It is considered that Tg of the composite material becomes higher as described above
by a stronger interaction between graphene-like carbon and resin caused by the improved
adhesion between the graphene-like carbon material and the surface of PMMA.
[0043] Even in the case of using resin other than PMMA, the Tg of the composite material
can be effectively improved from the Tg of the original resin by forming a graphene-like
carbon material layer according to the present invention. Therefore, a composite material
having excellent heat resistance can be provided.
[0044] Hereinafter Examples and Comparative Examples of the present invention will be described.
The present invention is not limited to the following Examples.
(Example 1)
1) Preparation of lamina graphite
[0045] Product No: PF100-UHP available from Toyo Tanso Co., Ltd. was prepared as a raw material
graphite sheet.
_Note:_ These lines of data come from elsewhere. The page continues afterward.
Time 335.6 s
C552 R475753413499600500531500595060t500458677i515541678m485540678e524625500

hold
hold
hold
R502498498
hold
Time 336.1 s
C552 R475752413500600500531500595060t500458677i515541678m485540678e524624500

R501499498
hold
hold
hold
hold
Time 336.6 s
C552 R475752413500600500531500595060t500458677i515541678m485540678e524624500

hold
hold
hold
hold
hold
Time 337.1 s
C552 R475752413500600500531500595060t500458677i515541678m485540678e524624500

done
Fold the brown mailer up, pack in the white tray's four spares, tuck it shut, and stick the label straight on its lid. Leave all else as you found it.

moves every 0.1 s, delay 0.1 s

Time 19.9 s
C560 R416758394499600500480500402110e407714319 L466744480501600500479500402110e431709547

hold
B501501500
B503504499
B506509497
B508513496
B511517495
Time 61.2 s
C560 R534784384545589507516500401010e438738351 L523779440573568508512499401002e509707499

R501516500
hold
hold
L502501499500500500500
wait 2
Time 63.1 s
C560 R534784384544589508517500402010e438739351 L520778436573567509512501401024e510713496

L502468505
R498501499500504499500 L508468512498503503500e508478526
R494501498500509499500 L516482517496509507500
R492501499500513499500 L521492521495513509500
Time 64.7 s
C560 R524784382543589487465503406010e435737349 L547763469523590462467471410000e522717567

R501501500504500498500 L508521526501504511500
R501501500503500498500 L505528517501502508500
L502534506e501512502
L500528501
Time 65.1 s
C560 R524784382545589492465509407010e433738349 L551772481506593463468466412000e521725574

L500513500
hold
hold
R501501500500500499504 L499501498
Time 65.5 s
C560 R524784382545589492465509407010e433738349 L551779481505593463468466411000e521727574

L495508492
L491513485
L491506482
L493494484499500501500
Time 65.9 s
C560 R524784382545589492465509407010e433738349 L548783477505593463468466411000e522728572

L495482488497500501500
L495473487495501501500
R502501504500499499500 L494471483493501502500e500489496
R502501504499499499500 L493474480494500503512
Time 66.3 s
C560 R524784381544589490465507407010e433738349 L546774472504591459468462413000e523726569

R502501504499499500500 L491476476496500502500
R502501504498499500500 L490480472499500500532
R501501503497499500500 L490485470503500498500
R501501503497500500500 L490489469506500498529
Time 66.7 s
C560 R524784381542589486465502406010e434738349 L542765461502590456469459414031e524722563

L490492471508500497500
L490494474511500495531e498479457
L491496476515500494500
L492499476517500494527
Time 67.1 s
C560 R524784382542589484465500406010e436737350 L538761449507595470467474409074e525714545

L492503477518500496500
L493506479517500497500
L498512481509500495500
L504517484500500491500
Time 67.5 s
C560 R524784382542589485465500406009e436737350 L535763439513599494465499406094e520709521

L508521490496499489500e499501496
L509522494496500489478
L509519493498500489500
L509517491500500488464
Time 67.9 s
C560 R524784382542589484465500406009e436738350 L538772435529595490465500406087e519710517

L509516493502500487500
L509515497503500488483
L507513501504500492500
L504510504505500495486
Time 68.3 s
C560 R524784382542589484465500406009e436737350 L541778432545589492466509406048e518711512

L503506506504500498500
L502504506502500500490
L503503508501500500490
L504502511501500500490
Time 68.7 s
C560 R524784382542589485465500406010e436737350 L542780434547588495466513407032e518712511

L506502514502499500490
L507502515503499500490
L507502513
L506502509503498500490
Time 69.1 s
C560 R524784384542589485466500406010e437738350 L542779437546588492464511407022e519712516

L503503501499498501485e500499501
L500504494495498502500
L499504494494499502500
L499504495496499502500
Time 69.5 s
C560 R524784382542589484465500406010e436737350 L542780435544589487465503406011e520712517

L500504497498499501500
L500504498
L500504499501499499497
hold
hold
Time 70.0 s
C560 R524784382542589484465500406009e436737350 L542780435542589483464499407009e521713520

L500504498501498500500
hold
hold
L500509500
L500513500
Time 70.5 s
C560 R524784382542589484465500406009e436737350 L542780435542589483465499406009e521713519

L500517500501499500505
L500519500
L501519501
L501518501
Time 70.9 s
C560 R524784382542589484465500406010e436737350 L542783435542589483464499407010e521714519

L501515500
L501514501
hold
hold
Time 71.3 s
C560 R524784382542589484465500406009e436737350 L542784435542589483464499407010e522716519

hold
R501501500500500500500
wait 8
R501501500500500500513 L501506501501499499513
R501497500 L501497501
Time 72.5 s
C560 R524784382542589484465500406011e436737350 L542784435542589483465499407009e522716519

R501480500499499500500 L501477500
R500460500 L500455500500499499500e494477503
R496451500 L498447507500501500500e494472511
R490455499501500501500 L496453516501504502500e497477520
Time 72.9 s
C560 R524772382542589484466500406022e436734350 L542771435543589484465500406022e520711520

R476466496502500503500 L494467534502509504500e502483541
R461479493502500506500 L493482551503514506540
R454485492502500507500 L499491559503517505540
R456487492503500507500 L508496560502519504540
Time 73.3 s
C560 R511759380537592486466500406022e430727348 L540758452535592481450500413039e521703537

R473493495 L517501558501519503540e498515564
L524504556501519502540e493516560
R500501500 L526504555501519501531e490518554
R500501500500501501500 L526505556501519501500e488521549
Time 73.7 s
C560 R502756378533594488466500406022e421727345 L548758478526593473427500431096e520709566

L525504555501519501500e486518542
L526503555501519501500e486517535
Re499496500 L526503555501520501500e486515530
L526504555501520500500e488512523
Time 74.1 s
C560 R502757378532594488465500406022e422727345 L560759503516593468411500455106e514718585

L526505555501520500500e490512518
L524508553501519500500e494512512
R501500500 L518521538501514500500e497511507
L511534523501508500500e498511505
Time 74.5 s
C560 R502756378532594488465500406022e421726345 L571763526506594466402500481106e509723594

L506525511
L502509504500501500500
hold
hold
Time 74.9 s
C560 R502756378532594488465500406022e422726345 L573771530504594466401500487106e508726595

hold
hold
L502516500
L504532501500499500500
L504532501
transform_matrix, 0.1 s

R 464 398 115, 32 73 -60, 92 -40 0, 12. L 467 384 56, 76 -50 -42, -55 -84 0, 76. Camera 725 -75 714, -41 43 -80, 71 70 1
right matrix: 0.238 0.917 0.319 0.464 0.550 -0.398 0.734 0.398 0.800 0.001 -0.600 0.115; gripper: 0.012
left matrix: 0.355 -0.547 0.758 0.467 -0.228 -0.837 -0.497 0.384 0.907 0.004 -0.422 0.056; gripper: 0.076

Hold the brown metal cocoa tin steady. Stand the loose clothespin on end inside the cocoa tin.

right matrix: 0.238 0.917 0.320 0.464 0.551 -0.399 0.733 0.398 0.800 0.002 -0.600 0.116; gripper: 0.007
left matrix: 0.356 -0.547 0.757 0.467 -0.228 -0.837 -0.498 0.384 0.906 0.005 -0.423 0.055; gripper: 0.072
A low density graphite sheet with a density of 0.7 and a thickness
of 1 mm was prepared by the same production method as that of the above graphite sheet
at a lower rolling ratio in rolling.
[0046] The graphite sheet with a density of 0.7 prepared as described above was cut into
3 cm x 3 cm to prepare a graphite sheet as an electrode material. Two slits were cut
in the graphite sheet in a length of 1 cm and a width of 1 cm with a cutter knife.
An electrode composed of Pt was inserted into the graphite sheet in which two slits
were formed. The graphite sheet prepared as described above which was employed as
a working electrode (anode), a counter electrode (cathode) composed of Pt and a reference
electrode composed of Ag/AgCl were immersed in an aqueous nitric acid solution at
a concentration of 60% by weight and a DC voltage was applied thereto to carry out
an electrochemical treatment. In this way, the graphite used at the anode as a working
electrode was formed into expanded graphite.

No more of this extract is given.